Not much point living in a world like that
Well, it wouldn't be forever. It'd be for the foreseeable until we can find a mix of vaccines and therapeutics that can ensure we see this off like the flu.

Even until that point, though, people can live with greater restrictions than we usually are accustomed to and lead a less than meagre existence, socially-speaking.
 
Most countries in the east are more open than we are?

Your solution is to stay in lockdown. I do agree that we won't need another lockdown if we stay in lockdown. Thats true..
They are disciplined and savvy enough to know where the time and places are to be socially interactive and 'normal', and when there's a need to be smart and safe. They have muscle memory where epidemics are concerned and it's something we need to acquire and quickly.

Having a government that is completely irresponsible makes that task more difficult, I grant you. Which is why they are no better than a bunch of murderers looking for short term economic activity and dispensing at the first "opprtunity" with restrictions that can keep us safe.
 
They're having festivals in Wuhan and Japanese crowds at events are usually massive.

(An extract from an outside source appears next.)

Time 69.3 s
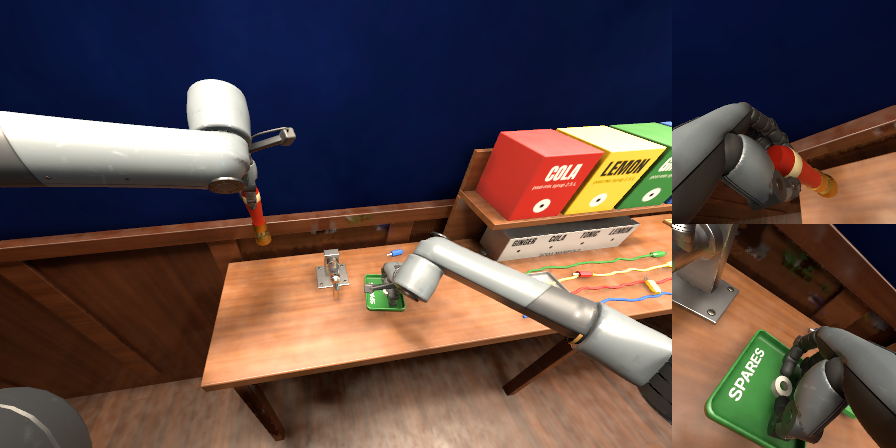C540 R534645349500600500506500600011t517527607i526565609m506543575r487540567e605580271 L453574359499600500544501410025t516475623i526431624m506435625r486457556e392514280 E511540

As far as I'm aware, they didn't stop large events for years and years after SARS, either.

So, do we?
They are completely on the ball in those places and will move quickly with any sign of infections to crush it.

You cant compare a society like that with ours where we have a basket case government shovelling billions of tax payer pounds to their completely inept private sector pals to shove in their accounts in return for rubbish equipment and strategies to deal with infections case rises.
 
They are disciplined and savvy enough to know where the time and places are to be socially interactive and 'normal', and when there's a need to be smart and safe. They have muscle memory where epidemics are concerned and it's something we need to acquire and quickly.

Having a government that is completely irresponsible makes that task more difficult, I grant you. Which is why they are no better than a bunch of murderers looking for short term economic activity and dispensing at the first "opprtunity" with restrictions that can keep us safe.
Nobody is really saying finish the lockdown today, theres probably another 8 weeks to go before anything opens.

I think most people are hopeful that the vaccines can significantly reduce deaths to a reasonable level and life can then resume. Time will tell, I personally wouldn't want another couple of years surviving rather than living.